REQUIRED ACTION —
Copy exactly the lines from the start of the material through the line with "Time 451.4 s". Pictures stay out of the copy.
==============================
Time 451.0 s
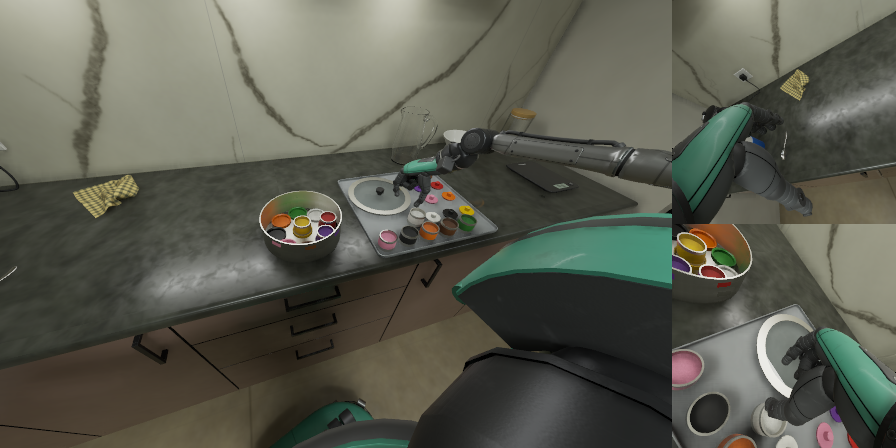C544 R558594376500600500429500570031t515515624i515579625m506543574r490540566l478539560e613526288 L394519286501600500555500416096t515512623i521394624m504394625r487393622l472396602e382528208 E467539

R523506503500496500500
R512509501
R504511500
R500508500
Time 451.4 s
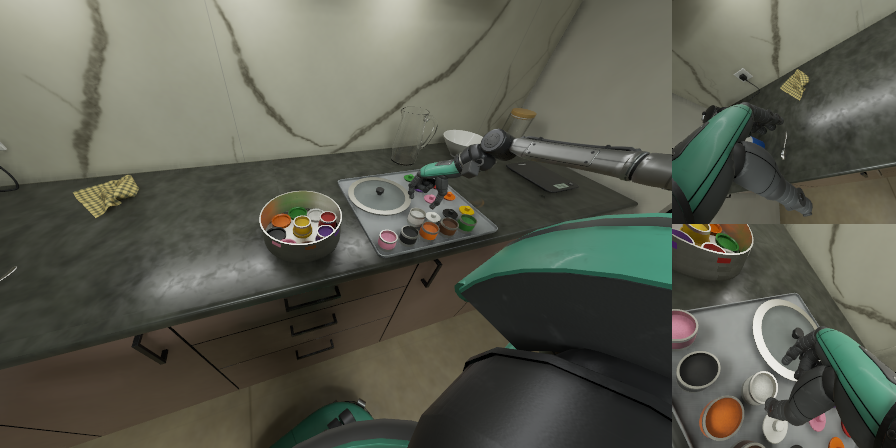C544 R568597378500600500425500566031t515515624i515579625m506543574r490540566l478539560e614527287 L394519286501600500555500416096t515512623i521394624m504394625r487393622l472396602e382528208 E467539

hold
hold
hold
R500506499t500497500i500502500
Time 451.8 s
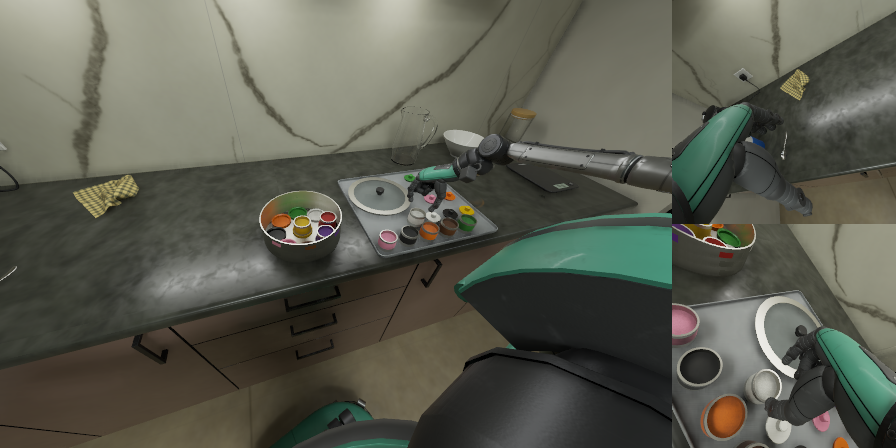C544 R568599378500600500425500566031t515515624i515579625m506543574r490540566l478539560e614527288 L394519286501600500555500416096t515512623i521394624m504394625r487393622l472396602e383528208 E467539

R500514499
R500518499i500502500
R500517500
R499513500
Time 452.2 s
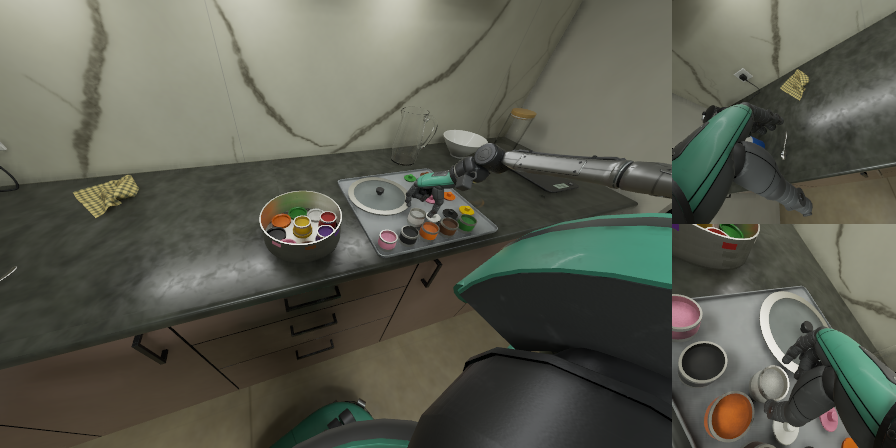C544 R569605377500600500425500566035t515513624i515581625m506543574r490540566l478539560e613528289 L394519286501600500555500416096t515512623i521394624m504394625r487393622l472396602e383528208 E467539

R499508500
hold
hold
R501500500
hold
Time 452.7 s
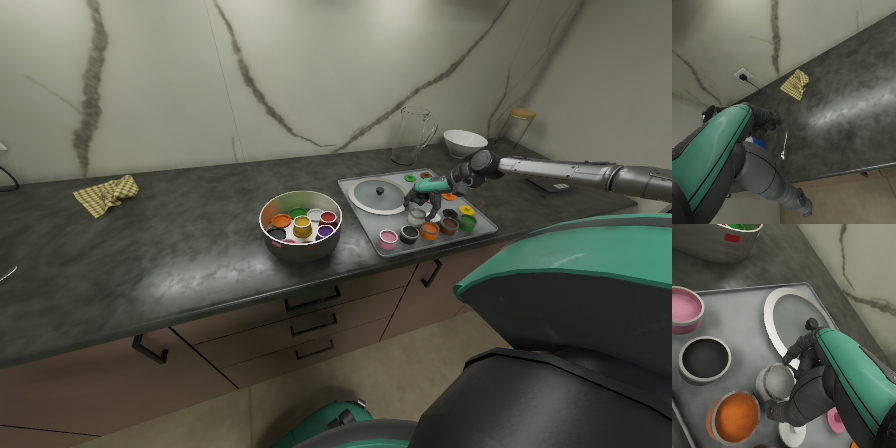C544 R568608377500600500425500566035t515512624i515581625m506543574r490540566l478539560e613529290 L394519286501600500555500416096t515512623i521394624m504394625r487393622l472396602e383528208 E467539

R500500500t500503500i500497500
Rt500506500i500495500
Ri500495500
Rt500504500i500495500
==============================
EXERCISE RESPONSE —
Time 451.0 s
C544 R558594376500600500429500570031t515515624i515579625m506543574r490540566l478539560e613526288 L394519286501600500555500416096t515512623i521394624m504394625r487393622l472396602e382528208 E467539

R523506503500496500500
R512509501
R504511500
R500508500
Time 451.4 s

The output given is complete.